FIG. 5 shows some embodiments of current-compensated chokes such as can be used in a circuit arrangement according to the invention, with the respective cores being wound with two windings for the sake of clarity. In FIG. 5 a, a ferrite core 46 is provided with two windings which form the first inductor 30 and the second inductor 32 of the current-compensated choke 22. The start of the winding is marked in each case by A, and the end by E. If a highly insulating ferrite is selected, it is possible to wind thereon wires that are insulated from one another merely by commercially available insulating enamel. There is no need for any additional carrier, that is to say the wound ferrite core can be inserted directly, for example, using SMD technology, into the circuit. This results in a clear saving of space. FIG. 5 b shows the use of a toroidal core 48 on which the two turns are wound. A further variant with a ferrite core 46 is illustrated in FIG. 5 c.

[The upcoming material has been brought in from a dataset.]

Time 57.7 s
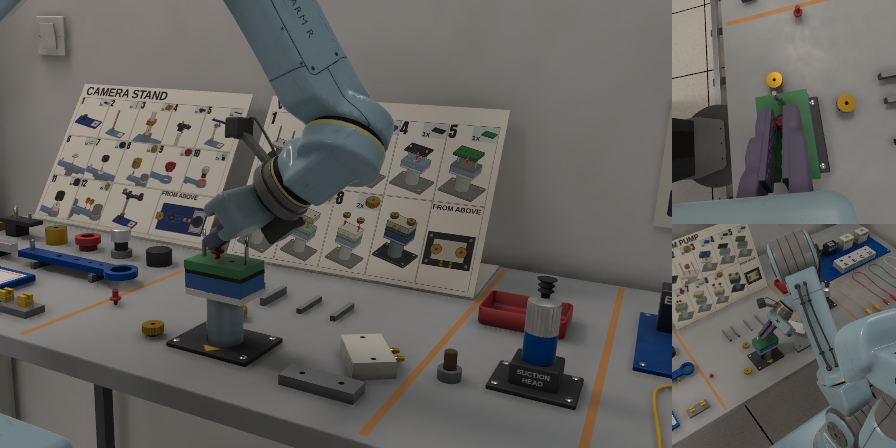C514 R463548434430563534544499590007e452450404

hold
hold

FIGS. 5 d, 5 e and 5 g show a variant implementation with three chokes 30, 31, 32 on one ferrite core, FIG. 5 d illustrating a side view, FIG. 5 e a plan view and FIG. 5 g a three-dimensional view. Finally, FIG. 5 f shows a variant with a toroidal core 48 and a style of winding differing from that illustrated in FIG. 5 b.

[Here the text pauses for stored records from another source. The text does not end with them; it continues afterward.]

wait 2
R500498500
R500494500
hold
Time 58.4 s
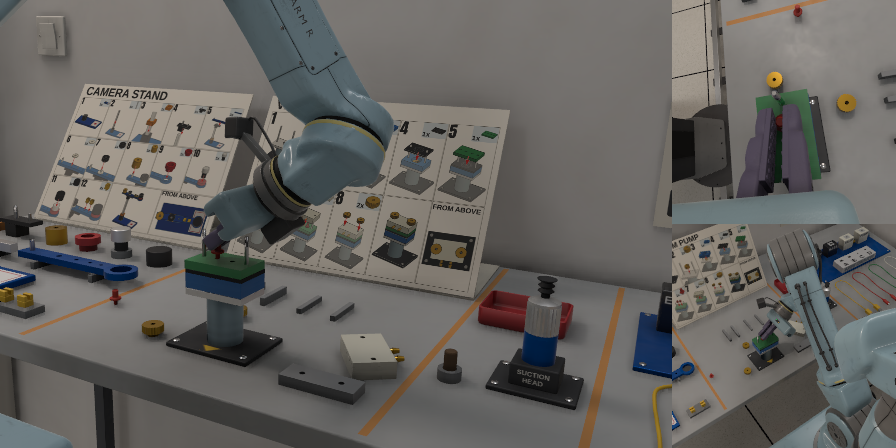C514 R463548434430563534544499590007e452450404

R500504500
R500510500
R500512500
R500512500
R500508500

FIGS. 6 a and 6 b show a further variant of a current-compensated choke with a toroidal core 600. This variant has 3 chokes 601, 602 and 603. FIG. 6 a shows the plan view. FIG. 6 b shows a three-dimensional illustration. In the case of the three-dimensional illustration, only the ferrite body without choke windings is represented, for the sake of clarity. By contrast with the variants in FIGS. 5 b and 5 f, the ferrite body has projections 604 that serve to hold the wire ends of the choke windings. It is thereby possible to save a winding body. The projections are shaped such that the current-compensated choke can be fitted using SMD. Moreover, the projections have depressions that are intended to prevent the mounted wire ends from slipping off. The exemplary embodiment in FIG. 6 is not restricted to 3 choke windings. Rather, it is also possible to implement another number of choke windings. If appropriate, the number of the projections has then to be adapted. Again, the axial symmetry adhered to in the exemplary embodiment according to FIG. 6 is not compulsory. Rather, the choke windings can be arranged as desired on the toroidal core, for example in order to observe desired voltage spacings or couplings between the windings.